What is an energy-efficient window?
For windows, two qualities broadly define energy efficiency: solar heat gain coefficient (SHGC) and thermal transmittance (U-factor). The first of these is defined as “the ratio of the solar heat gain entering the space through the fenestration area to the incident solar radiation” by ASHRAE 90.1-2013. Essentially, SHGC is a measure of how much of the sun’s heat transmits through the windows into the building interior.
In the past, maximum reduction of SHGC beyond that dictated by code was not considered optimal for buildings in cold climates because solar energy could help heat the building during the winter. However, due to inherent inefficiencies in building enclosures, the industry has largely revised its thinking on this issue, and recommendations now favor a reduction in SHGC across climate zones. There is, of course, always a trade-off—as SHGC is reduced, so is visible light transmission (VLT) or glass transparency.
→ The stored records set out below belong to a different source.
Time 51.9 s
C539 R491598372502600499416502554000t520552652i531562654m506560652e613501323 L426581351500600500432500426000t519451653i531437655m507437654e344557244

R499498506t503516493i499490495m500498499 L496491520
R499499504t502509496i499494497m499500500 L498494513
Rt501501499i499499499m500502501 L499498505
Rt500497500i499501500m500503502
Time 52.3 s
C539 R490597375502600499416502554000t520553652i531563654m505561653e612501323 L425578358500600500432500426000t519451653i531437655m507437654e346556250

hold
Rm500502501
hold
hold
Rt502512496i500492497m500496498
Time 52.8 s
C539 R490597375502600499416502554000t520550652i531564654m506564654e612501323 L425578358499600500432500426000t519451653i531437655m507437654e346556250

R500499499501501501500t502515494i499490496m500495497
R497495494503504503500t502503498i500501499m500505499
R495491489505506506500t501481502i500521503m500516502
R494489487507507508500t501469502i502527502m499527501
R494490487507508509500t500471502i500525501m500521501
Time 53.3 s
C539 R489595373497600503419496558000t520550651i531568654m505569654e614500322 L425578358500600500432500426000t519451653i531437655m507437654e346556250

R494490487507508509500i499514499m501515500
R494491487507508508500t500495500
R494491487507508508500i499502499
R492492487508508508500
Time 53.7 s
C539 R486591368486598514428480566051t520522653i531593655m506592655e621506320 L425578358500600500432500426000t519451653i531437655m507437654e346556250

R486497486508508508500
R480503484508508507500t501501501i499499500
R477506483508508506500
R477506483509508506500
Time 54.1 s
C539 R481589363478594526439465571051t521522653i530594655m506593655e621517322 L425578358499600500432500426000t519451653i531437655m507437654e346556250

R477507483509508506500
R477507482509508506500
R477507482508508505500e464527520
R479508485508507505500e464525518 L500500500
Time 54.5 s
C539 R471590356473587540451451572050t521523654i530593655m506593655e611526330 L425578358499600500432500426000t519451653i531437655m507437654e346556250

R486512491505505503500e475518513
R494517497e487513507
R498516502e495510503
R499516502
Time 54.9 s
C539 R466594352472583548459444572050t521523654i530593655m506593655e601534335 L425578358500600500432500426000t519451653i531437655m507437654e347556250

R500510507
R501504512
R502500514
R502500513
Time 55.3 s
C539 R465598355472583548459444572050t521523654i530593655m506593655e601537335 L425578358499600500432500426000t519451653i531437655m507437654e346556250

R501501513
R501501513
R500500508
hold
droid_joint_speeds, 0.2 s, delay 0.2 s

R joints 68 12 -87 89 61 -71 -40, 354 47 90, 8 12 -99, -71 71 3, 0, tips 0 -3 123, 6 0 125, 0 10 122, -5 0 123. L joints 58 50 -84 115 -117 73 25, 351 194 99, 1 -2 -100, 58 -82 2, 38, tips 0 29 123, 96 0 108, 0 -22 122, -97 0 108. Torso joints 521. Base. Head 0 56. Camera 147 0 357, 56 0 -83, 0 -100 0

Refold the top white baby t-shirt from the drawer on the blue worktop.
The other major determinant for energy efficiency in windows, U-factor, is defined by ASHRAE 90.1-2013 as “heat transmission in unit time through unit area of material or construction… induced by a unit temperature difference between the environments on each side.”
A measure of a material or assembly’s propensity to transmit energy, U-factor is the inverse of R-value, which measures ability to resist energy transfer. Window manufacturers’ data should provide whole-assembly U-factor values, including both frame and glass, rather than the center-of-glass U-factor values that tend to make the window seem more efficient than it is.
In terms of the energy code, defining what constitutes an energy-efficient window often demands calculations based on fenestration area and the performance of other building envelope elements. Both IECC and ASHRAE 90.1 provide two compliance paths:
- the Prescriptive Building Envelope Option, for buildings in which vertical fenestration is no more than 30 percent of gross wall area; and
- the Building Envelope Trade-off Option.
The number required for the prescriptive path can be increased to 40 percent when there are daylighting controls (i.e. methods to automatically regulate artificial lighting within daylight zones, defined by ASHRAE 90.1-2013 as “the floor area substantially illuminated by daylight”).
The Prescriptive path assumes windows are less energy-efficient than opaque wall assemblies, and it provides maximum values for U-factor and SHGC. Most current codes also permit adjustments in the SHGC and U-factor for a given set of conditions. For instance, the use of dynamic glazing (discussed later in this article) and projections on the building (such as eaves and cornices), in combination with window orientation, allows for an increase in the maximum allowable SHGC. For certain fenestration categories (i.e. fixed, operable, doors, and skylights), an area-weighted average that estimates the efficiency of a whole building section can be employed to calculate the maximum U-factor.
The Building Envelope Trade-off path is intended to demonstrate buildings with more than 40 percent vertical fenestration can function as efficiently as those with less window area. It offsets thermal transfer across the fenestration with efficiencies in wall and roof assemblies. However, for a window replacement project, the Building Envelope Trade-off route may not be an option, because it can be difficult (or even impossible) to identify efficiencies elsewhere in the building that could compensate for excess window area.